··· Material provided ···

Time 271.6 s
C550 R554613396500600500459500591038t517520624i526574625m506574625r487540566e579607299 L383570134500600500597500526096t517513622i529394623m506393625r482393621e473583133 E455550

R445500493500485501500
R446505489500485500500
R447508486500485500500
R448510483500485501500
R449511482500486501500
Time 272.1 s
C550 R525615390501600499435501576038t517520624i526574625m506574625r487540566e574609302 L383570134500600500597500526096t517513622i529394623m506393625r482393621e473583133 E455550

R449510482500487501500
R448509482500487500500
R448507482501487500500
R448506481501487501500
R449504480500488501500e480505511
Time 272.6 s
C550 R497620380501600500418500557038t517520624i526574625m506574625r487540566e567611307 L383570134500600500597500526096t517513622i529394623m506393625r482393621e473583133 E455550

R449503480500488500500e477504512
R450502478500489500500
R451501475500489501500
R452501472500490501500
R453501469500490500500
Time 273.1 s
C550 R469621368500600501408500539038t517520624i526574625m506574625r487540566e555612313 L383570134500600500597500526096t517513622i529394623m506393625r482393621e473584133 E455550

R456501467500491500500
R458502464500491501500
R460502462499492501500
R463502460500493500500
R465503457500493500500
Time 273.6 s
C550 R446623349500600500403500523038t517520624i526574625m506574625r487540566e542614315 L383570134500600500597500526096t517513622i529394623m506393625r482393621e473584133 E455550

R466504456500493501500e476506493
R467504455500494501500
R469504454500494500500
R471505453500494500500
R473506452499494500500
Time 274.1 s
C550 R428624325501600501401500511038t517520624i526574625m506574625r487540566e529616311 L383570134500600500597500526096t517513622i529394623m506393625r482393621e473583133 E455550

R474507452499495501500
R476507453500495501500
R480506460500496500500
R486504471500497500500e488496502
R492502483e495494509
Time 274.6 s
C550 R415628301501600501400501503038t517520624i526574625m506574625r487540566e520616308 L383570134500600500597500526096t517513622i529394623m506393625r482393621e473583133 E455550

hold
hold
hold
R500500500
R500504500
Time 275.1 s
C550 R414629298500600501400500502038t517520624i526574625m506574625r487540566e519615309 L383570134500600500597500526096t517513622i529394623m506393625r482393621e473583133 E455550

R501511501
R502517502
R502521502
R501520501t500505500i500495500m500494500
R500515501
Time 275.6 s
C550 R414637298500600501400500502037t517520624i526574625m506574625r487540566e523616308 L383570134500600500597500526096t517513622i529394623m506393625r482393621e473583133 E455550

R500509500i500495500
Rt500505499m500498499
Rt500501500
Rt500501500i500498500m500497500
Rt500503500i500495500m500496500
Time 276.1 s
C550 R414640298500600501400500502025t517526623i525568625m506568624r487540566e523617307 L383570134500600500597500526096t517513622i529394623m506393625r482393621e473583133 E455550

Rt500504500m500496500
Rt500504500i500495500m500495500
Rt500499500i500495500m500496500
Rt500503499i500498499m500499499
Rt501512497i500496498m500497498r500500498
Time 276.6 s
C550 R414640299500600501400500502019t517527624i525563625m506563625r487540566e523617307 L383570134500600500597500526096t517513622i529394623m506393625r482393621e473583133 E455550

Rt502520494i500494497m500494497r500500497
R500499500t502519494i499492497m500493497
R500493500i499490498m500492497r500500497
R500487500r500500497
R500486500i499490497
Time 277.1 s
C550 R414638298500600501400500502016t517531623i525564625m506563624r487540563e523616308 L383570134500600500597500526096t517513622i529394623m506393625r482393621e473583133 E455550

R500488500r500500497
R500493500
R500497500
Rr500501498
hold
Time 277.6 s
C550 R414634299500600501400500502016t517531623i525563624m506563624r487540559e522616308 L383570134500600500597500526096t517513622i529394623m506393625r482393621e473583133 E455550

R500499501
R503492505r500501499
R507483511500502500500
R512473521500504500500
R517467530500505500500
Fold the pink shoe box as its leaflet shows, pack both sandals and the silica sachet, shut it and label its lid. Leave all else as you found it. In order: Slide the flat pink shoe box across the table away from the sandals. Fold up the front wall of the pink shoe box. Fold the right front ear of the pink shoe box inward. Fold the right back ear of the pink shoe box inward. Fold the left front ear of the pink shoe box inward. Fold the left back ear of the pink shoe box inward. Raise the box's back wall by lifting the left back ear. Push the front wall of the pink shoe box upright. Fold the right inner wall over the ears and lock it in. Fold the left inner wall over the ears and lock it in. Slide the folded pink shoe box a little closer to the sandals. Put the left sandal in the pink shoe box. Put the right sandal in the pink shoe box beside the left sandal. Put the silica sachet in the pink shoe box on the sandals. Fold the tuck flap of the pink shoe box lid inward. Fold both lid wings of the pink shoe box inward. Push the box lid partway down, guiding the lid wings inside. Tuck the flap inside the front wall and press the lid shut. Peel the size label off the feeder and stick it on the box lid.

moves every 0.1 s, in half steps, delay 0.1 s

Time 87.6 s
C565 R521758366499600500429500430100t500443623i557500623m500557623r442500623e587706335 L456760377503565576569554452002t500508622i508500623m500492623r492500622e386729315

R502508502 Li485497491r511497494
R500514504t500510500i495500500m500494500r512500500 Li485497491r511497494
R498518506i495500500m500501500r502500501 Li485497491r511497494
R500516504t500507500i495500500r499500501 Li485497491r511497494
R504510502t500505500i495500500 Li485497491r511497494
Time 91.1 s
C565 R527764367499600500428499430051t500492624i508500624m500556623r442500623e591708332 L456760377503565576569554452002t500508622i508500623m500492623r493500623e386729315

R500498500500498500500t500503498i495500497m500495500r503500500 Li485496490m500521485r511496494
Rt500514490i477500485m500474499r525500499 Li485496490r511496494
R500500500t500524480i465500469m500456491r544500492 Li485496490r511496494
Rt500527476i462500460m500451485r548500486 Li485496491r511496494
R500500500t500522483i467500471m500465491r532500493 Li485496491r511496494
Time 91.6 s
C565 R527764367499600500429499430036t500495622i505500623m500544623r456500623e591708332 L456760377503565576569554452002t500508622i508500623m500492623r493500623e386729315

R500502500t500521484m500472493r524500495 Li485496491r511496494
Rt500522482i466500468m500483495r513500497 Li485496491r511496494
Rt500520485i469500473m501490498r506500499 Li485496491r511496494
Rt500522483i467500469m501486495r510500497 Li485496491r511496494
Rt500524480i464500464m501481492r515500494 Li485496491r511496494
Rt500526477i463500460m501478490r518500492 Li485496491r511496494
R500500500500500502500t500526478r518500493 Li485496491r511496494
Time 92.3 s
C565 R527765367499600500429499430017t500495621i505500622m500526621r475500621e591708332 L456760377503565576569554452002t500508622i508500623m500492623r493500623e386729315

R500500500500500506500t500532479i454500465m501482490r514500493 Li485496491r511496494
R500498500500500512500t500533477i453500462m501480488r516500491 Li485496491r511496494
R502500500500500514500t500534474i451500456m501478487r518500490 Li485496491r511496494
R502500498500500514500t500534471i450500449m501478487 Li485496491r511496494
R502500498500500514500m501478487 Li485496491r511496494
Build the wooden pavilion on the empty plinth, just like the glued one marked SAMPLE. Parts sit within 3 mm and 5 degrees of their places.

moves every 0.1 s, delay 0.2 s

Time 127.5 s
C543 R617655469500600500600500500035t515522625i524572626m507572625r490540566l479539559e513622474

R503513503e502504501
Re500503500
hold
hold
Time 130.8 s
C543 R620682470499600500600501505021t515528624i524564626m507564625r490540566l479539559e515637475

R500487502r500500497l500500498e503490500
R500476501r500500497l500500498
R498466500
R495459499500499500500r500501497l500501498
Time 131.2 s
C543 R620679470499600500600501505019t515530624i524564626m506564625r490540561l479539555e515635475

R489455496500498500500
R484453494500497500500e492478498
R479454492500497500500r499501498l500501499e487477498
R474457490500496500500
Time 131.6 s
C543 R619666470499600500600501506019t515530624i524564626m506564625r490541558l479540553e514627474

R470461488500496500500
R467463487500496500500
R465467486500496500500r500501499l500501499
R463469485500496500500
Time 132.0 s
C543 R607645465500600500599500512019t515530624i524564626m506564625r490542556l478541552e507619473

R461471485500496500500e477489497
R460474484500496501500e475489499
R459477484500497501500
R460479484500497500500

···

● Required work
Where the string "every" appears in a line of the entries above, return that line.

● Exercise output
moves every 0.1 s, in half steps, delay 0.1 s
moves every 0.1 s, delay 0.2 s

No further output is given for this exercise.